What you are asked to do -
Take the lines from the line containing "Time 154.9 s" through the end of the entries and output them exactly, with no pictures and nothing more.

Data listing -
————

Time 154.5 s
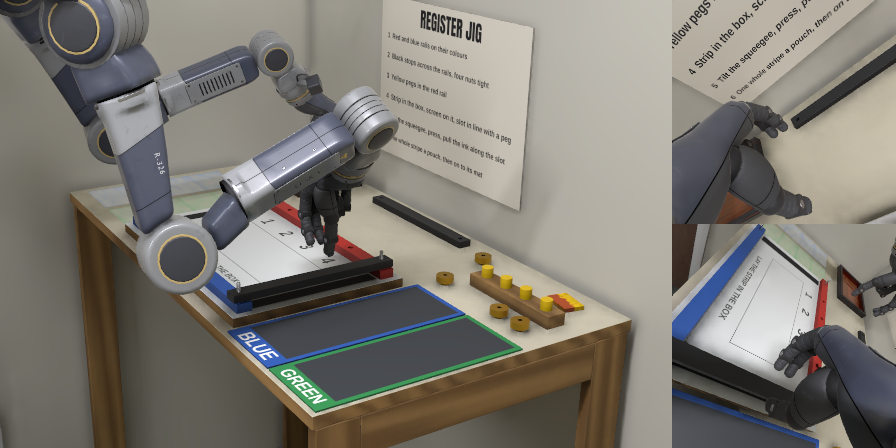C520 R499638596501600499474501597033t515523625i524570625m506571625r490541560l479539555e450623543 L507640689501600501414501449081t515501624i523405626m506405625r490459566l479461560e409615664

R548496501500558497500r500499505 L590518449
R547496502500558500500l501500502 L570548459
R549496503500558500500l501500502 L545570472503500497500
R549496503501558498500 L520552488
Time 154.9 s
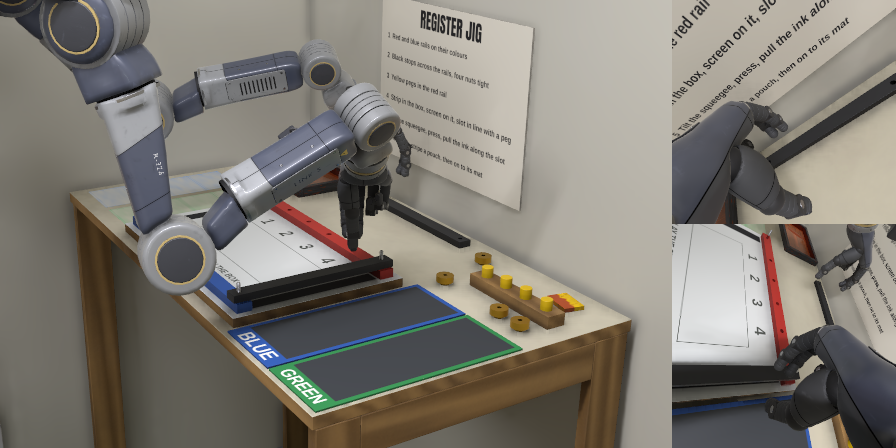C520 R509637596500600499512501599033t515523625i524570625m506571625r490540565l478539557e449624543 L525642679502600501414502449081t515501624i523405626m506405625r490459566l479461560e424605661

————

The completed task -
Time 154.9 s
C520 R509637596500600499512501599033t515523625i524570625m506571625r490540565l478539557e449624543 L525642679502600501414502449081t515501624i523405626m506405625r490459566l479461560e424605661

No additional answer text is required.